THE LITTLE TALKED-ABOUT PLEASURES OF SMOKING

Prospects for smokers are definitely getting worse.

In the UK, Alan Milburn has promised to put diagrams of tar-infested lungs
and choking hearts on cigarette packets, a spiteful gesture which will
almost certainly adversely affect the pleasures of smoking.  He’s one of a
number of health ministers who are currently conspiring in Brussels to stalk
poor, defenceless tobacco lovers all across the continent and turn them into
paranoid, hollow-eyed outcasts.  Mayor Bloomberg has banned smoking in
public places in New York City, and raised the cost of smokes so high that
many formerly valiant fumeurs are having to admit defeat – or (ignoble
fate!) slink away to the hazy ghettos of expat Manhattanite smokers in New
Jersey.  When the history of the clan is written, these will be the Dark
Ages.

Let's face it: opposing smoking makes good political sense.  To take a stand
against smoking is to take a stand against Death – for a third of the people
dying in the UK today would of course not die if there were no cigarettes –
and that can only be a popular political platform.  If your health service
happens to be falling apart at the seams it is also useful to be able to
share the blame with an army of anti-social addicts who asphyxiate
themselves and everyone around them into a range of disgusting and very
expensive diseases – and to get them to help you pay for the mess.
Moreover, this morality play is unusual in our complex society for having
very few ambiguities – large and irredeemably evil corporations are pitted
against innocent children – and at a time when people are so cynical of the
moral credentials of public figures, a politician would be a fool to turn
down the part of dragon slayer.

It is possibly as a result of such political exigencies that public
discussion about smoking is so narrow.  It is, we all know, an indisputable
evil of modern society: a conspiracy of the cigarette giants, who trick
people into their pharmacological trap with large-scale propaganda; and an
addiction of insufficiently informed people, who smoke and spend themselves
into early graves at great cost to society.  Such an evil can invite only
elimination, and if this is a complete description of its working then it is
clear what has to be done: close down the propaganda machine and wake the
people up from the deceptions into which they have been thrown by telling
them the true nature of their habit.  When the right cocktail of such
measures is hit upon it should be possible to enlighten every sector of the
population, and the epidemic should disappear in a puff of nicotine-free
smoke, leaving behind a clean society.

Actually, it hasn’t happened like that.  The number of smokers in the UK has
remained more or less constant for the last decade, hovering just under 30%.
Since this period has seen a significant rise in the prominence of health
warnings, particularly in schools and colleges, we might suspect that there
is a large core of people who will not be deterred from smoking by the
knowledge that their hearts might seize up or their lungs turn into a
useless tumorous mess.  There is of course a simple explanation for this:
any attempt to discredit or repress a sensual phenomenon in society gives
that phenomenon still greater libidinal charge, thereby creating its
clientele.  Attempts to eliminate smoking by telling people about its
dangers are thus inherently flawed, for while many will thereby be deterred
from their habit, others will be reinforced in it.  Much as government might
like it to be, the whole truth of human life is not a search for
cleanliness, health and rationality.

But perhaps it's also worth taking the whole phenomenon more seriously (as
well as light-heartedly!) and refusing to see smokers merely as brainless
victims, smoking because they are ravaged by addiction and do not know any
better.  Maybe smokerdom is a lifestyle choice that has a completely
separate logic from the familiar one touted by health ministers, a logic
that is active and self-conscious rather than passive and coerced, a logic
that inhabits a different space from that of health warnings and "Pop stars
say no!" campaigns.

Smoking presents at least two kinds of counterpoint to modern society that
guarantee, I think, that it will always find adherents.  This is the terrain
into which the discussion never seems to go.

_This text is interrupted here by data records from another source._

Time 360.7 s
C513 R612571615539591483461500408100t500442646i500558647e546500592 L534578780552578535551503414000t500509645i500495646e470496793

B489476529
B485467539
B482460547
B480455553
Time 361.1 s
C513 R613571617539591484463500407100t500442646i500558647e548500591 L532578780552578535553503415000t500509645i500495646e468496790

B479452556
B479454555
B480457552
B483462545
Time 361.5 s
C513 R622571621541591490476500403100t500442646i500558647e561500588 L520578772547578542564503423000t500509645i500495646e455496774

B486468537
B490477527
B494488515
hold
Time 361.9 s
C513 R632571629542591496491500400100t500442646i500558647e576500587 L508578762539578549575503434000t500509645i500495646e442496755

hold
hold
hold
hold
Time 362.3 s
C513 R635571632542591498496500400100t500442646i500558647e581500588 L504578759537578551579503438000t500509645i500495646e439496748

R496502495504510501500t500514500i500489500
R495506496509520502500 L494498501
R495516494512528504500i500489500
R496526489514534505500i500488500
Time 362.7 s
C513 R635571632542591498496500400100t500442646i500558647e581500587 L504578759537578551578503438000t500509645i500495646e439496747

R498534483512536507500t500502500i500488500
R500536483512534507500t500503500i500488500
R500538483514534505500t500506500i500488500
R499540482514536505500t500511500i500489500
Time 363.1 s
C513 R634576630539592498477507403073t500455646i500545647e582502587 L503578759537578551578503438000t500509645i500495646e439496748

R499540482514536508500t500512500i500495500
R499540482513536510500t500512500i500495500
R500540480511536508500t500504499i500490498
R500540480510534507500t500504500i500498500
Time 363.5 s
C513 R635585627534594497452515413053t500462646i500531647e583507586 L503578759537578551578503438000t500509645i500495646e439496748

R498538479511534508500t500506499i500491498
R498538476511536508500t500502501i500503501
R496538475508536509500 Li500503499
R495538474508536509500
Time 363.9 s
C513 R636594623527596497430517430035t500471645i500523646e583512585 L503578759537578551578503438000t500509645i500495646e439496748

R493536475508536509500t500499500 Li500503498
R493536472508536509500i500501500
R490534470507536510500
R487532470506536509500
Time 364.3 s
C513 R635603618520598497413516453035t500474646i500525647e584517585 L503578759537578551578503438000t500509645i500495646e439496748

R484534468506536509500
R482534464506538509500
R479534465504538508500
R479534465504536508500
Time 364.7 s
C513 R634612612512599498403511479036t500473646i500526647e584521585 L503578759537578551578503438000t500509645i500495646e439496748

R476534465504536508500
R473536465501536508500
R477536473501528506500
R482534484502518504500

The first has to do with the gift economy of the smoker community.  Though
the rising prices of cigarettes might still put an end to this, they are in
general subject to a completely different set of rules to pretty much any
other commodity.  We can easily imagine a banker approaching a truck driver
in a railway station for a cigarette, imagine the driver obliging with no
expectation of anything in return, imagine them talking together over the
microritual, before stubbing out and going their separate ways.  But it is
difficult to think of anything else that one of those two people could ask
the other for without inviting suspicion ("Would you mind terribly if I had
a few bites of your sandwich...?").  The community of smokers is one in
which cigarettes and lights are freely, even warmly, given ("Take one for
the road"), and in which perfect strangers are willing to share a moment of
bodily experience and a few words.

This is actually rather strange.  Our society might be a better one if such
bonhomie were not wasted on a practice so unnecessary to life as smoking,
and extended to more essential things such as money and food and lodging,
but in such areas most of us are strictly observant of the principle of
self-sufficiency.  The image of the traveller who arrives late at night in a
town and avails himself of the rules of hospitality to procure dinner and a
bed at some stranger's expense is only, to us, a fairytale – or perhaps an
exotic travel story from some endearingly backward foreign place.  As far as
such basics are concerned, other people's needs place us under no
obligation – or, at least, these obligations have been successfully
subcontracted to the state through taxation.  The smoking community,
however, is quick to take care of the needs of anybody who is caught
without, and cigarettes circulate between people freely and across social
lines.  Insofar as it is pleasurable to relate to other human beings in the
simplicity of being human, independently of any other qualification, insofar
as it is meaningful to congregate around rituals of sensuality, it is easy
to see why smokers might wish to retain their links to this social network,
since all other such networks seem to have been destroyed.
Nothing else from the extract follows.